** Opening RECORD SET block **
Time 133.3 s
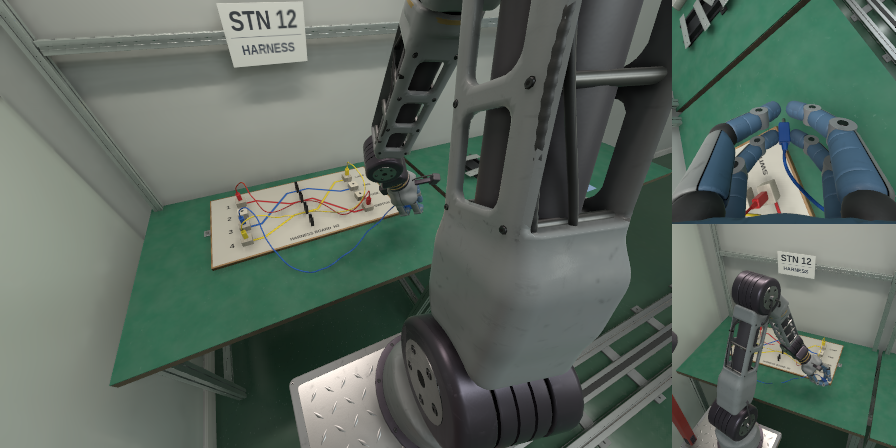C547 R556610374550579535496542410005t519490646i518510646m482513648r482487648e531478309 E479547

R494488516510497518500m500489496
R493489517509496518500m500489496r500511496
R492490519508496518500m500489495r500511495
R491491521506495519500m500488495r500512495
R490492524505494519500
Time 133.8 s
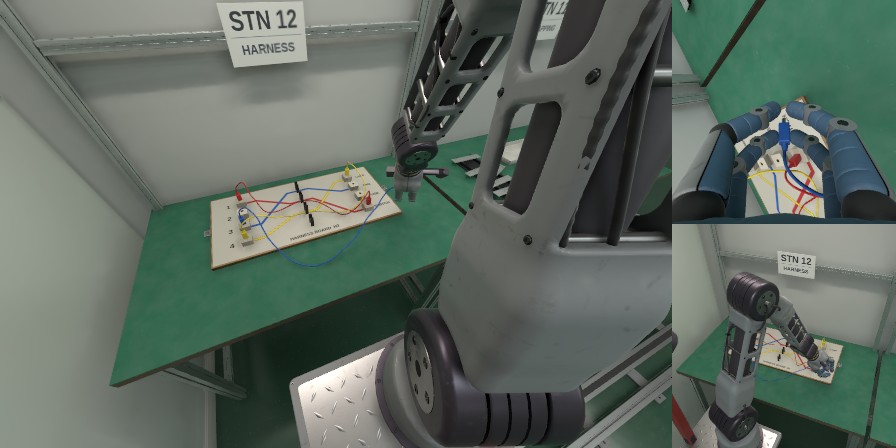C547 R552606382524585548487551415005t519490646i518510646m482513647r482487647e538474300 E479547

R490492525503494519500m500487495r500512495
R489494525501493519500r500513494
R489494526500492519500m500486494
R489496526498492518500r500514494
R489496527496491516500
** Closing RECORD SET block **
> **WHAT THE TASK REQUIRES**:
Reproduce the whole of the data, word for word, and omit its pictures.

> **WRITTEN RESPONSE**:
Time 133.3 s
C547 R556610374550579535496542410005t519490646i518510646m482513648r482487648e531478309 E479547

R494488516510497518500m500489496
R493489517509496518500m500489496r500511496
R492490519508496518500m500489495r500511495
R491491521506495519500m500488495r500512495
R490492524505494519500
Time 133.8 s
C547 R552606382524585548487551415005t519490646i518510646m482513647r482487647e538474300 E479547

R490492525503494519500m500487495r500512495
R489494525501493519500r500513494
R489494526500492519500m500486494
R489496526498492518500r500514494
R489496527496491516500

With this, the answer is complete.